What Currency Trades Mean

Short-term currency trades are different from other investments because they always involve two currencies, one of which is being traded for another at the current exchange rate. Just as investors trade U.S. dollars for stocks or bonds, they can also trade those same dollars for euros, British pounds, Swiss francs, Japanese yen or any number of other world currencies. Investors from other countries make short-term currency trades without ever using dollars. Trading dollars for euros, for example, indicates that you expect the value of the euro to rise against the value of the dollar, before the opposite occurs. If the euro does rise, you can quickly sell your euros for more dollars than you originally spent, resulting in a quick profit.

How to Trade

Currency values fluctuate daily and even hour to hour within the same day. You need immediate access to both current exchange rates and the ability to make trades to succeed at short-term currency trading.
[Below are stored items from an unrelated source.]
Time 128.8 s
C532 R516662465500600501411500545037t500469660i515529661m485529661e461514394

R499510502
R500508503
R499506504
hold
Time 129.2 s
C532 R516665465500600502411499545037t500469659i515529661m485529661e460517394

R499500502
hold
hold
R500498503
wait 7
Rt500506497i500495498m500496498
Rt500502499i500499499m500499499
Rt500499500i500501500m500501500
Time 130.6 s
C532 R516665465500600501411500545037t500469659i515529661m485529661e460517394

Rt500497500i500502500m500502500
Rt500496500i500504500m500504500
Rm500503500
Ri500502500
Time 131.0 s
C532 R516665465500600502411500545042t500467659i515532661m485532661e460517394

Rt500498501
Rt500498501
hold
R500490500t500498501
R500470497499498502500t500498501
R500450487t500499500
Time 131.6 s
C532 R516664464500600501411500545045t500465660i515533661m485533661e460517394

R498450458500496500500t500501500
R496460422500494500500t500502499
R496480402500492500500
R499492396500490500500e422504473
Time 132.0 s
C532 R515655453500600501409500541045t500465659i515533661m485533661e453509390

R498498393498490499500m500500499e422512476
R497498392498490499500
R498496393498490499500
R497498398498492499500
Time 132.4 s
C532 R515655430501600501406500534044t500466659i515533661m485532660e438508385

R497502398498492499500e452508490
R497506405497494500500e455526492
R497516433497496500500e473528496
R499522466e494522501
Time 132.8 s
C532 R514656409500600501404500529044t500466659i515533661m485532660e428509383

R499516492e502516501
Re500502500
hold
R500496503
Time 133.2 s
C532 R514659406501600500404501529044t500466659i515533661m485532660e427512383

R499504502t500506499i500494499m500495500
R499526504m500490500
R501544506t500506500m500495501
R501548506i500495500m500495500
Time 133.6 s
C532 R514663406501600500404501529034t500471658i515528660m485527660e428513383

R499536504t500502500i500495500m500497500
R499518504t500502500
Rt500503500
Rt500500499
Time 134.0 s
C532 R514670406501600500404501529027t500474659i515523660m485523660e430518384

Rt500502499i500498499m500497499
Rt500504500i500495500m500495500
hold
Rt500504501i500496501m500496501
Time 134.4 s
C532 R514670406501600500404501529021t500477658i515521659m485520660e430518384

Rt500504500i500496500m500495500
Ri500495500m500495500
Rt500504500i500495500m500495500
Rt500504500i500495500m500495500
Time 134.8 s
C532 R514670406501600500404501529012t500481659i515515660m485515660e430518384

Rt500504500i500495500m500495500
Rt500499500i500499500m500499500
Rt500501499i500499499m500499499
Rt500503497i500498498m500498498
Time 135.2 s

Currency brokers provide this information and execute trades for fees, which may be flat rates per trade or based on a percentage of the value of each trade. To make the right trades at the right time, you need knowledge of international monetary policies and the latest news that will affect how investors value each currency compared to all the others.

Risk

Short-term currency trading is very risky and highly volatile. Currency values change based on economic news and government fiscal policies in the country that uses the currency. When a nation's economy is strong, the value of its currency is high. Fears involving debt, trade deficits and political instability can all cause a currency to crash. This means that many different factors can affect short-term currency values, causing them to shoot up and crash back down rapidly.

Benefits

Short-term currency trading has some distinct benefits over other investments. As a volatile investment, currency can rise in value quickly, resulting in gains that would take months or years to earn in more conservative investments. The higher risk also means faster results and less waiting to see whether a given investment gamble will pay off. Currency trading complements a conservative investment portfolio filled with low-volatility securities.